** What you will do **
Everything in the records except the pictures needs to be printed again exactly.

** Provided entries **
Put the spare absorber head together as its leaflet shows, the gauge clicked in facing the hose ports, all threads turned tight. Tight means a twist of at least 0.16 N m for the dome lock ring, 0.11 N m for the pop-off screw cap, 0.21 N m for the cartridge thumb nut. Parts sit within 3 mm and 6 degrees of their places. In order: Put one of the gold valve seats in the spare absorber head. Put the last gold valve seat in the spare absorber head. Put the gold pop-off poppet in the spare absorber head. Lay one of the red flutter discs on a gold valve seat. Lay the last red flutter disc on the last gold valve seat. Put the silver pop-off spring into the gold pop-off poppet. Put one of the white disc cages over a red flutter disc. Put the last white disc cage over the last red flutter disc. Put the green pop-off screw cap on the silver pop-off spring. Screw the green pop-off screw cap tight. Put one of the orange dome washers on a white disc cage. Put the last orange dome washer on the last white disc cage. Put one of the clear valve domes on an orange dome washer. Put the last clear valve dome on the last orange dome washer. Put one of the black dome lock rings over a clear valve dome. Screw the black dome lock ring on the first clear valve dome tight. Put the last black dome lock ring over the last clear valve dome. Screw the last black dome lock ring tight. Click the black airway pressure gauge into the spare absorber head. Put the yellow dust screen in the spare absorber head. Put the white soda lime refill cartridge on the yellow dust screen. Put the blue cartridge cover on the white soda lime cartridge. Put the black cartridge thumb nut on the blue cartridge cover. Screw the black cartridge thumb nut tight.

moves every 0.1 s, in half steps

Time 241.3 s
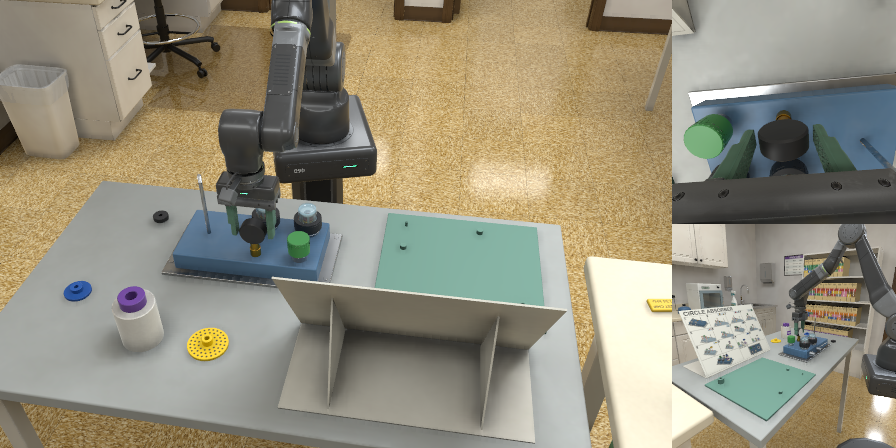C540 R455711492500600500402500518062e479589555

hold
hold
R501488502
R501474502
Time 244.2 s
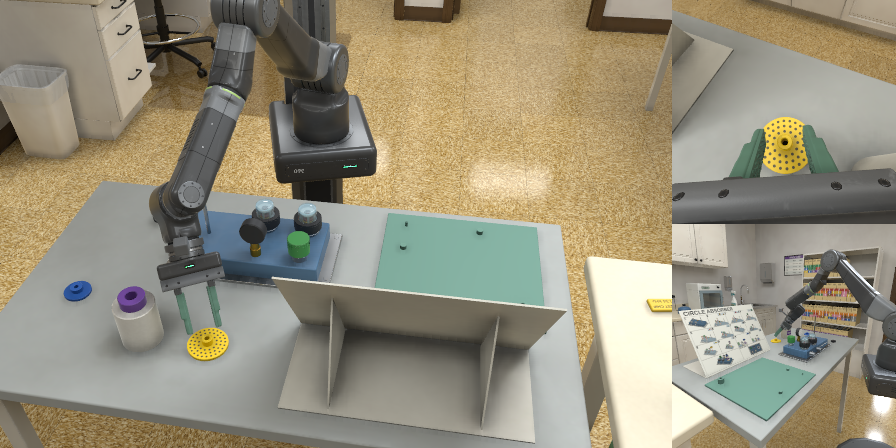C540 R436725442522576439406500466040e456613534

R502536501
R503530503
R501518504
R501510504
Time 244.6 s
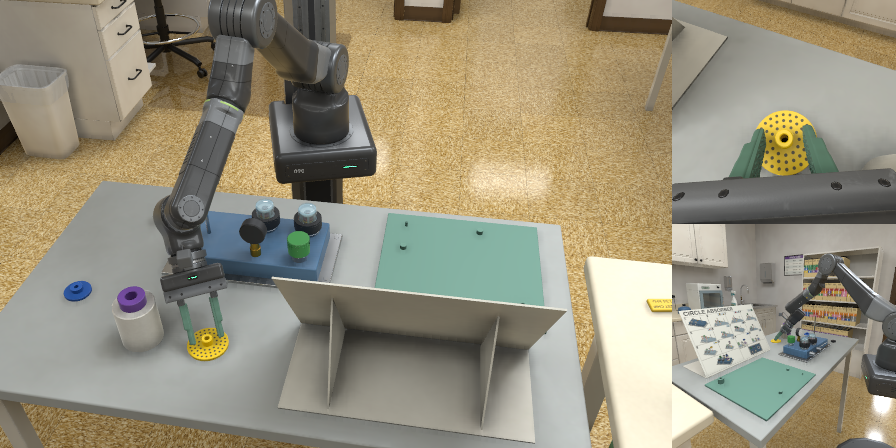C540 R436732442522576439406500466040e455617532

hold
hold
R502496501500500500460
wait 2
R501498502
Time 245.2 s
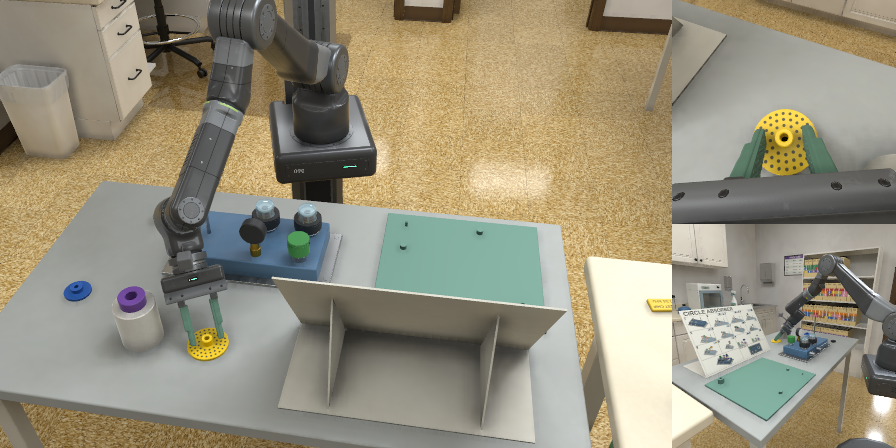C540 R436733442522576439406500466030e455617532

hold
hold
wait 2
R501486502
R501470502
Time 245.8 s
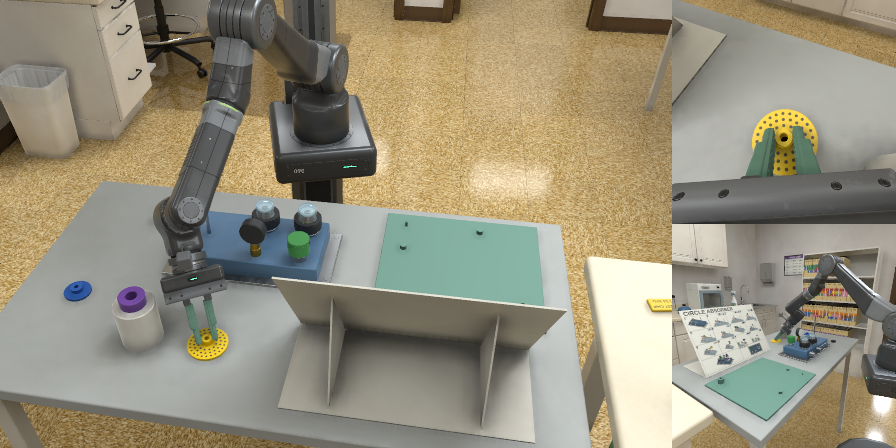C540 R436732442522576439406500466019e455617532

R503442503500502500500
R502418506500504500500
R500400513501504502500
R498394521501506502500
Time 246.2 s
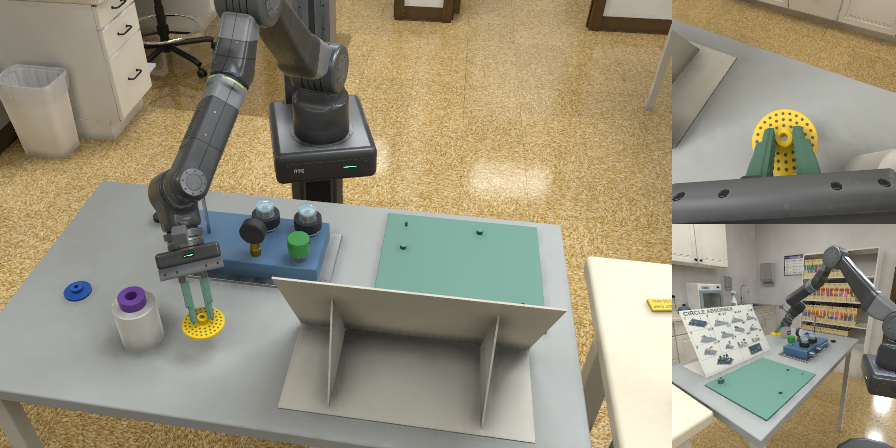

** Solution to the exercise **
Put the spare absorber head together as its leaflet shows, the gauge clicked in facing the hose ports, all threads turned tight. Tight means a twist of at least 0.16 N m for the dome lock ring, 0.11 N m for the pop-off screw cap, 0.21 N m for the cartridge thumb nut. Parts sit within 3 mm and 6 degrees of their places. In order: Put one of the gold valve seats in the spare absorber head. Put the last gold valve seat in the spare absorber head. Put the gold pop-off poppet in the spare absorber head. Lay one of the red flutter discs on a gold valve seat. Lay the last red flutter disc on the last gold valve seat. Put the silver pop-off spring into the gold pop-off poppet. Put one of the white disc cages over a red flutter disc. Put the last white disc cage over the last red flutter disc. Put the green pop-off screw cap on the silver pop-off spring. Screw the green pop-off screw cap tight. Put one of the orange dome washers on a white disc cage. Put the last orange dome washer on the last white disc cage. Put one of the clear valve domes on an orange dome washer. Put the last clear valve dome on the last orange dome washer. Put one of the black dome lock rings over a clear valve dome. Screw the black dome lock ring on the first clear valve dome tight. Put the last black dome lock ring over the last clear valve dome. Screw the last black dome lock ring tight. Click the black airway pressure gauge into the spare absorber head. Put the yellow dust screen in the spare absorber head. Put the white soda lime refill cartridge on the yellow dust screen. Put the blue cartridge cover on the white soda lime cartridge. Put the black cartridge thumb nut on the blue cartridge cover. Screw the black cartridge thumb nut tight.

moves every 0.1 s, in half steps

Time 241.3 s
C540 R455711492500600500402500518062e479589555

hold
hold
R501488502
R501474502
Time 244.2 s
C540 R436725442522576439406500466040e456613534

R502536501
R503530503
R501518504
R501510504
Time 244.6 s
C540 R436732442522576439406500466040e455617532

hold
hold
R502496501500500500460
wait 2
R501498502
Time 245.2 s
C540 R436733442522576439406500466030e455617532

hold
hold
wait 2
R501486502
R501470502
Time 245.8 s
C540 R436732442522576439406500466019e455617532

R503442503500502500500
R502418506500504500500
R500400513501504502500
R498394521501506502500
Time 246.2 s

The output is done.